Note that https://github.com/project-open-data/project-open-data.github.io/commit/1c93d7fd43e3bb4117ee7d3677a7cdf1495c82ce addresses part of this issue by deprecating webService and refining the role of accessURL.

philipashlock commented 9 years ago

I think this has been addressed by several changes that were not specific to APIs, but should be sufficient in addressing the issues discussed here.

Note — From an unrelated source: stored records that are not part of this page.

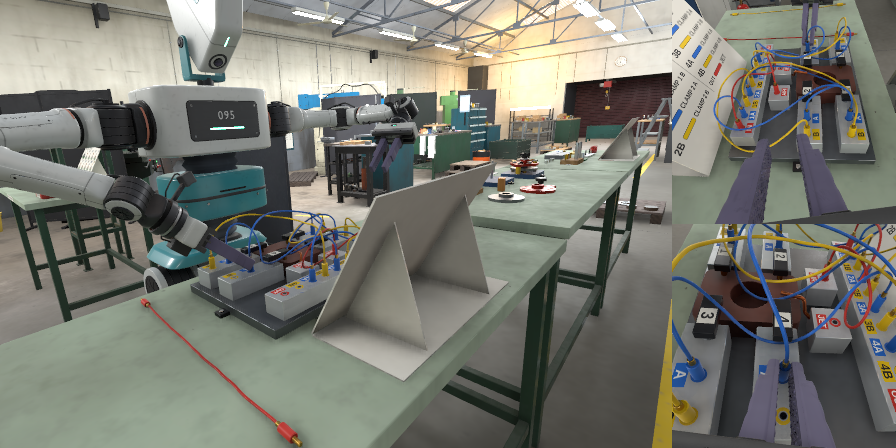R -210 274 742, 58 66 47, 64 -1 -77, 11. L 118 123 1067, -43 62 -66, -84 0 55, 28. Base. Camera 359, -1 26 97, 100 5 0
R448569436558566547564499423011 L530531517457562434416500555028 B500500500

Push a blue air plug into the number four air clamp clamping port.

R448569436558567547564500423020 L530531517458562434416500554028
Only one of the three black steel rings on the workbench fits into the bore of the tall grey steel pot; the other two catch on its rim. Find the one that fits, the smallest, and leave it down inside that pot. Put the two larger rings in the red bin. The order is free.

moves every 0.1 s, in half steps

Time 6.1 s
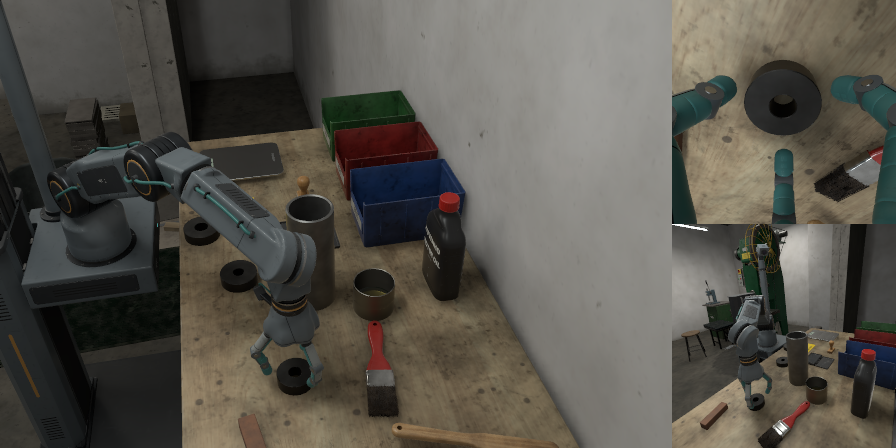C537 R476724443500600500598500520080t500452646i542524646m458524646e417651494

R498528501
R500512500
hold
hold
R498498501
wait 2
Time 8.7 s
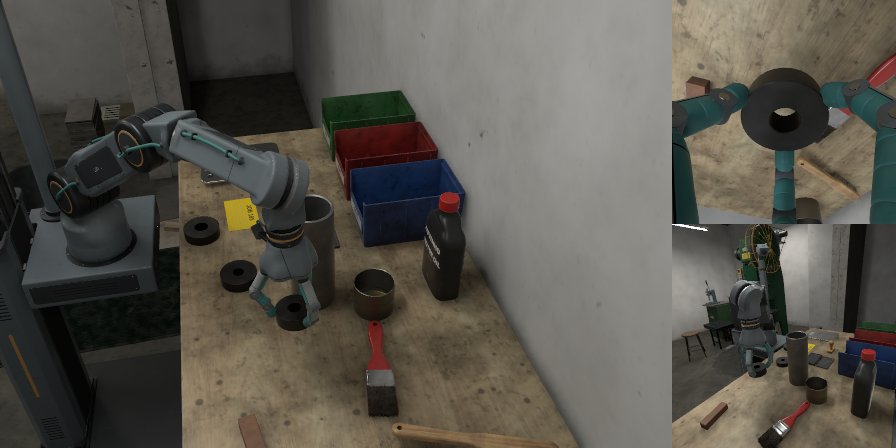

As Gray mentioned, we've made some changes (#217, #330, #335) so that accessURL is used exclusively within a distribution object and also redefined so that it's only used for URLs that provide indirect access to a dataset whereas downloadURL should be used for providing a direct download URL to the machine readable representation of the dataset. This means accessURL is now defined in a way that makes sense for a URL that provides documentation and other information on accessing and using an API. These changes were made in part to align with the way they've been defined in DCAT (see #350). Other changes that have been part of that effort include renaming format to mediaType and then allowing format to be used as a human readable description of the format and mediaType. However, an accessURL is assumed to be a human readable webpage and a mediaType isn't required the way it is for downloadURL. With this in mind, I'd suggest that the format field be set as "API" for an accessURL that points to information about using an API.

For APIs that also have machine readable documentation (like Swagger, RAML, API Blueprint, etc) the approach described in #332 is just as applicable for APIs accessible via accessURL as it is for files downloadable via downloadURL. If there's machine readable documentation for an API it can be specified with describedBy and describedByType. The URL for the machine readable documentation would be specified by describedBy and then describedByType would be a media type that identifies the format of the machine readable documentation.

For example

Here's an example of these fields used in a distribution:

"distribution": [
    {
        "accessURL": "http: //www.agency.gov/api/vegetables/", 
        "description": "A fully queryable REST API with JSON and XML output",
        "describedBy": "http: //www.agency.gov/api/vegetables/swagger.json", 
        "describedByType": "application/swagger+json", 
        "format": "API", 
        "title": "Vegetables REST API"
    }
]

For API specs that are more likely to be understood as conforming to an existing standard rather than interrogated via the describedBy URL, the conformsTo field (see #362) could be used to identify a well known standardized specification (eg, WMS, WFS, Open311)

gbinal commented 9 years ago

Thank you for driving the conversation around this issue and helping to assemble the v1.1 metadata update.

There appears to be strong consensus around this issue, which has been accepted in the v1.1 update and merged into Project Open Data.

However, we know that more can be done to improve how APIs are addressed within the schema.
Please continue any conversations around how the schema can be improved with new issues and pull requests!

It's important for government staff as well as the public to continue to collaborate to make the Open Data Policy ever better. Though the v1.1 update is a substantial update, future iterations do not have to be, so whatever your ideas - big or small - please continue to work with this community to improve how government manages and opens its data.